Classic retroviruses require nuclear envelope breakdown — which only happens during cell division — to access the host genome and integrate. Lentiviruses (a subclass of retroviruses, like HIV) have evolved machinery to actively transport their pre-integration complex into the nucleus through intact nuclear pores, so they can infect non-dividing cells like neurons, muscle fibers, and macrophages. This distinction matters clinically: if the target tissue is post-mitotic, a retroviral vector simply won't work, and lentiviral vectors are the right choice.
Common mistake
Wrong: Cas9 protein alone scans the genome and cuts at any double-stranded DNA site.

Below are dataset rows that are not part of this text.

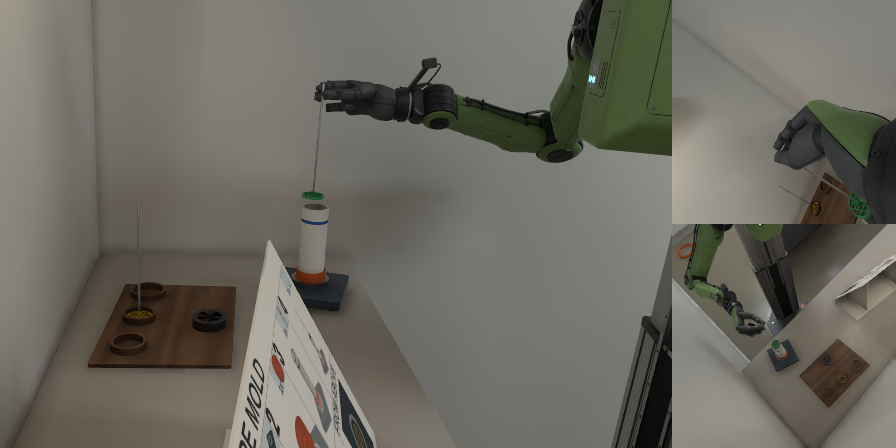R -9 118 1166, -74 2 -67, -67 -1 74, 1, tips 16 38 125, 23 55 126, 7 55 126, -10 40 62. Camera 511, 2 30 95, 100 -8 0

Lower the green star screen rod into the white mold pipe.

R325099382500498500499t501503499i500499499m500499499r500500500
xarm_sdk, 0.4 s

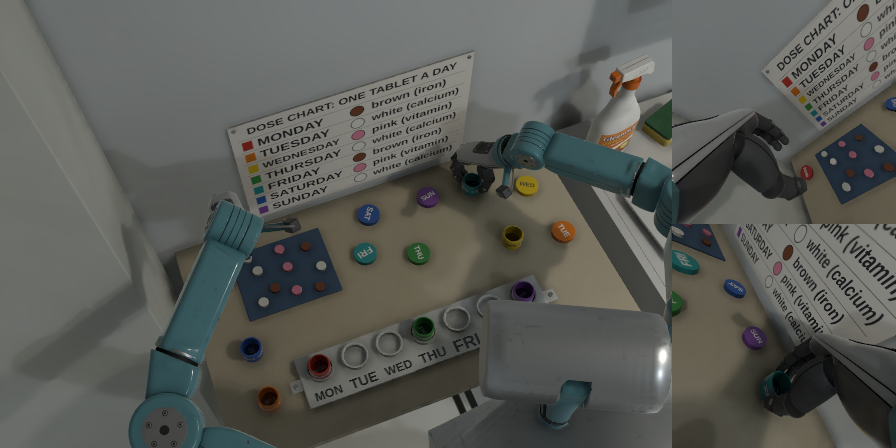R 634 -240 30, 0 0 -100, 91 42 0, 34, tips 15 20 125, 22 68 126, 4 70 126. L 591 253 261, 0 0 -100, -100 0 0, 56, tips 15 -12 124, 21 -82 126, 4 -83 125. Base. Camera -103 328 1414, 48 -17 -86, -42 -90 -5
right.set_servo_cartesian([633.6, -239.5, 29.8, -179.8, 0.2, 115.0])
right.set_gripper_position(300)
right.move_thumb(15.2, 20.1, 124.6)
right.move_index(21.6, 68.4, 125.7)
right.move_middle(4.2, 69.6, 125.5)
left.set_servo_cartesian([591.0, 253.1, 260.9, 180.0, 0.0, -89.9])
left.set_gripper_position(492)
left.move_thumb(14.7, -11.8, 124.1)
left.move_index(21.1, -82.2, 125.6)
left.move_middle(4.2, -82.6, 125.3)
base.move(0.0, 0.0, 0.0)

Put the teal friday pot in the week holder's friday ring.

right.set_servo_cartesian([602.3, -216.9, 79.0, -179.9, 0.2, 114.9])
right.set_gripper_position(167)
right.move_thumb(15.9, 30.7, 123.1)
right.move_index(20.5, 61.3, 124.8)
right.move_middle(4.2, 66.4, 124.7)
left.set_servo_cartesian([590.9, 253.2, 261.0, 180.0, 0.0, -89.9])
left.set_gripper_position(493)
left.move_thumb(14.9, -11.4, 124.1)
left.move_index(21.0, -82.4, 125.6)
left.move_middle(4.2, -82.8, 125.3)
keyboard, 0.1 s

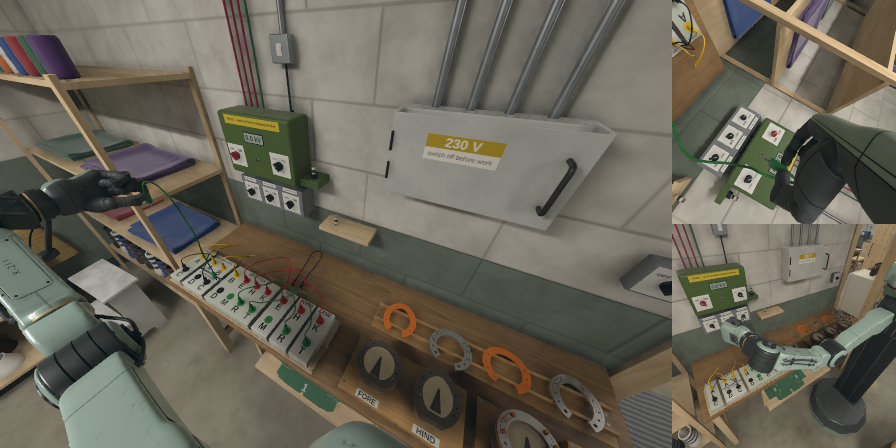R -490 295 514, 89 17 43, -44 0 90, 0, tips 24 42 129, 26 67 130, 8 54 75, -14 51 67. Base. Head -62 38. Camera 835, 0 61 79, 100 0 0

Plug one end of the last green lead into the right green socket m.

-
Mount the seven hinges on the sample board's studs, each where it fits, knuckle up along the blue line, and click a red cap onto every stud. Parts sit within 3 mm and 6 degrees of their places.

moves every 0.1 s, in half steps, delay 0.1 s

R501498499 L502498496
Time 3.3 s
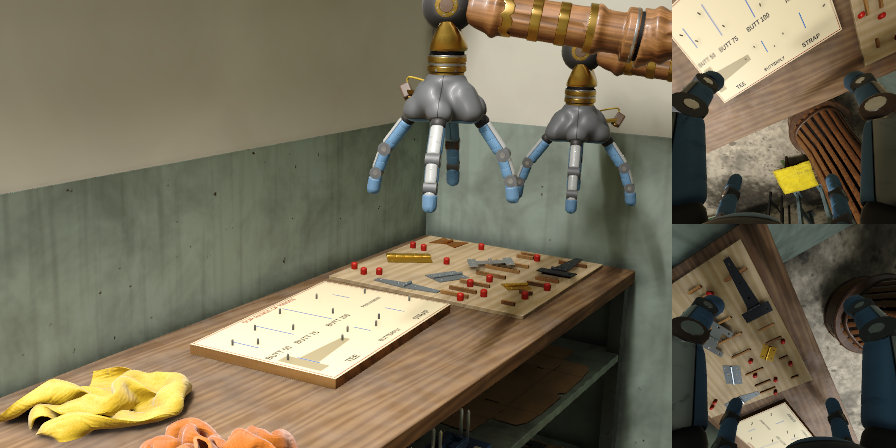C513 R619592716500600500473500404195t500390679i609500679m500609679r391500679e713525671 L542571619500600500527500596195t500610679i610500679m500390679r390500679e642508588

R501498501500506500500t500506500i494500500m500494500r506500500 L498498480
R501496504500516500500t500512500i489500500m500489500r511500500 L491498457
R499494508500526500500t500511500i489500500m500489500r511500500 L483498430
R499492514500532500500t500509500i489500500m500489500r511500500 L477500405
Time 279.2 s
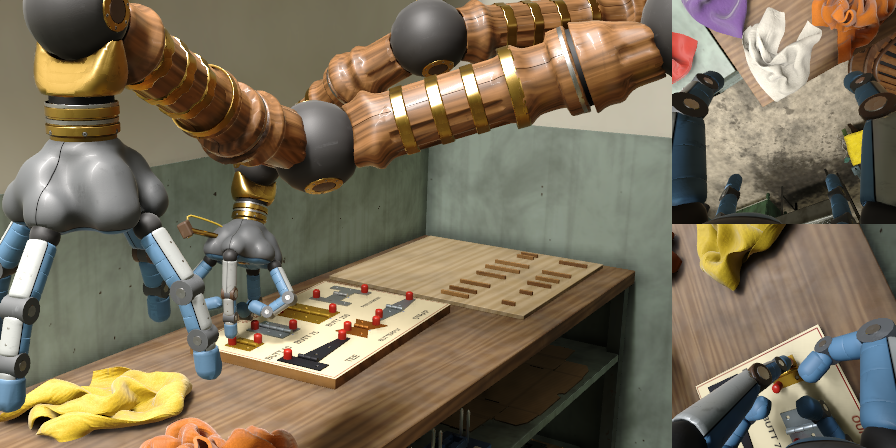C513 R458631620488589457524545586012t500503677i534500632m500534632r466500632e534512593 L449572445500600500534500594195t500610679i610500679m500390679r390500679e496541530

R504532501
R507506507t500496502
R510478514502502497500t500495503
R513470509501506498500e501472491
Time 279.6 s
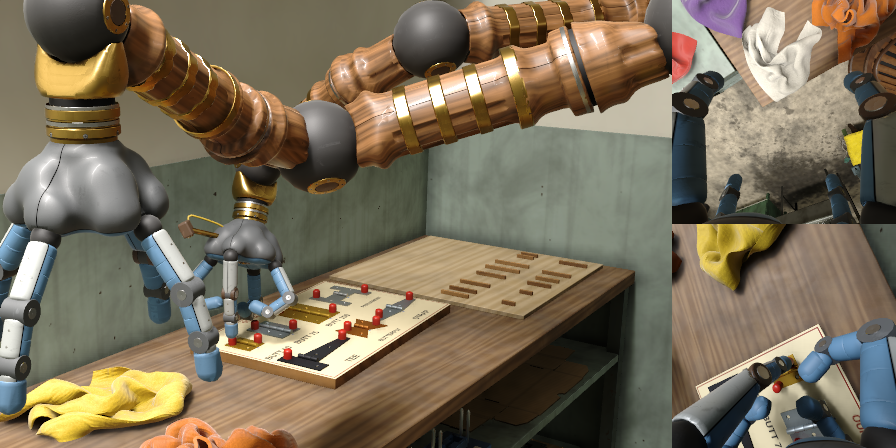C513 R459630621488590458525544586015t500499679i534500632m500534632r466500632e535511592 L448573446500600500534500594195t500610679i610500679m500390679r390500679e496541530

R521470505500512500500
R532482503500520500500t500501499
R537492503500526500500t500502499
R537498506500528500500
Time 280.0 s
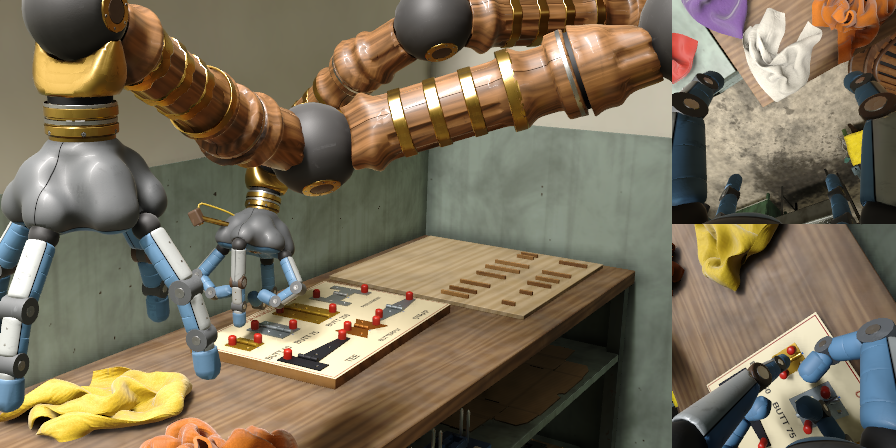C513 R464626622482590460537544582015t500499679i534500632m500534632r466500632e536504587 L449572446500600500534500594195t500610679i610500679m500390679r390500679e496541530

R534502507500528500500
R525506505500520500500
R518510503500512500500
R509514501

Right: Cas9 requires a guide RNA (gRNA) complementary to the target sequence to direct it to the correct genomic locus before making a double-strand break.
Cas9 on its own has no inherent sequence specificity — it's essentially a programmable molecular scissors that needs instructions. The guide RNA (gRNA) provides those instructions by base-pairing with a specific ~20-nucleotide sequence in the genome, bringing Cas9 to exactly that location. Without the gRNA, Cas9 cannot find its target; change the gRNA sequence and you redirect Cas9 to an entirely different genomic site. The exam will use this to test whether you understand that CRISPR's precision is RNA-based, not protein-based.
Common mistake
Wrong: Gene knockout and gene knockdown both permanently eliminate gene function through DNA deletion.
Right: Knockout permanently disrupts the gene at the DNA level (e.g., via CRISPR), while knockdown transiently reduces gene expression at the RNA level (e.g., via siRNA) without altering the DNA sequence.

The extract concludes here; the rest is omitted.